A 3 kg object falls from a height of 10 m. What is its velocity just before it hits the ground? How would this problem differ if the object falling from a height of 10 m only had a mass "m"?

PE=KE

mgh=mv²/2
v=sqrt(2gh)

To find the velocity of the object just before it hits the ground, we can use the equation of motion.

The equation we can use is the second equation of motion:

v^2 = u^2 + 2as

Where:
v = final velocity
u = initial velocity (which is 0 in this case because the object starts from rest)
a = acceleration due to gravity (-9.8 m/s^2 for objects falling near the surface of the Earth)
s = distance fallen (which is 10 m in this case)
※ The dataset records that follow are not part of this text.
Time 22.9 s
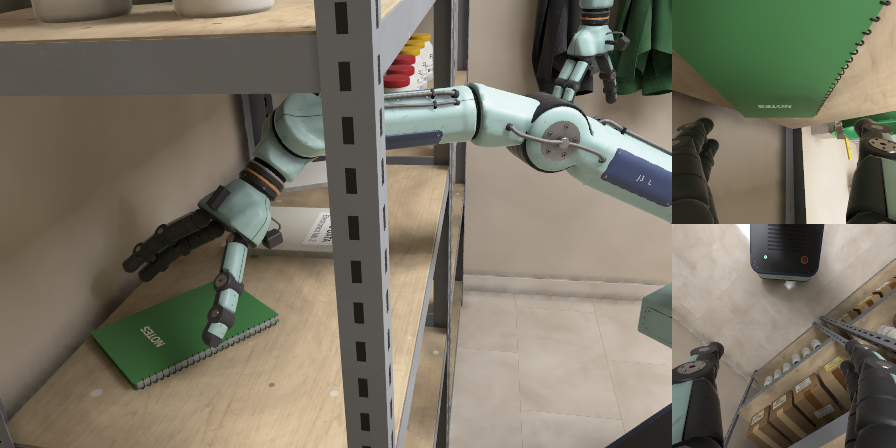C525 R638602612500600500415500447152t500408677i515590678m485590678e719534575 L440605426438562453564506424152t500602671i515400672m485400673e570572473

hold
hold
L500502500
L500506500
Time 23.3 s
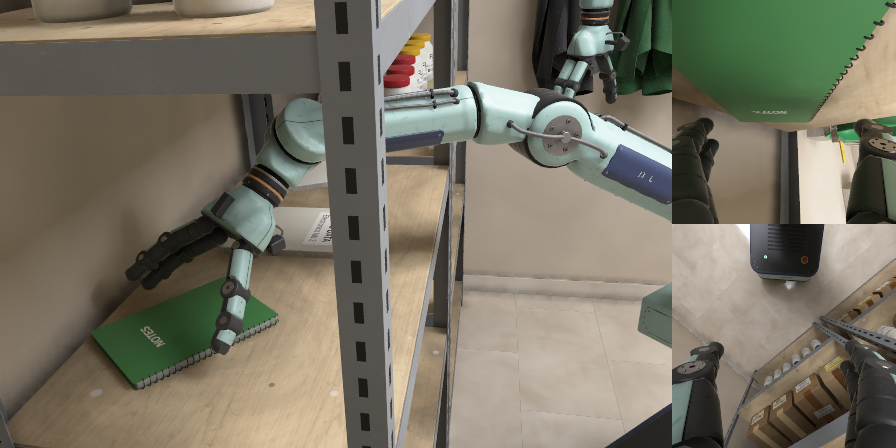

Plugging in the given values into the equation, we get:

v^2 = 0 + 2(-9.8)(10)
v^2 = -196
v = √(-196)

Since velocity can't be negative in this case, the negative sign indicates that the object is moving in the opposite direction (upwards). Therefore, we take the positive square root:

v = 14 m/s

So, the velocity of the 3 kg object just before it hits the ground is 14 m/s.

Now, let's consider the case where we have a mass "m" instead of a 3 kg object. In this case, the mass of the object would affect the force of gravity acting on the object but not the acceleration due to gravity. Therefore, the equation to find the velocity would remain the same:

v^2 = u^2 + 2as

However, the mass "m" would replace the 3 kg value in the equation. The value of "m" would then be used to find the force of gravity using the equation:

F = mg

Where:
F = force of gravity
m = mass of the object
g = acceleration due to gravity (-9.8 m/s^2)

Once the force of gravity is determined, it can be substituted into the equation to find the velocity of the object just before it hits the ground.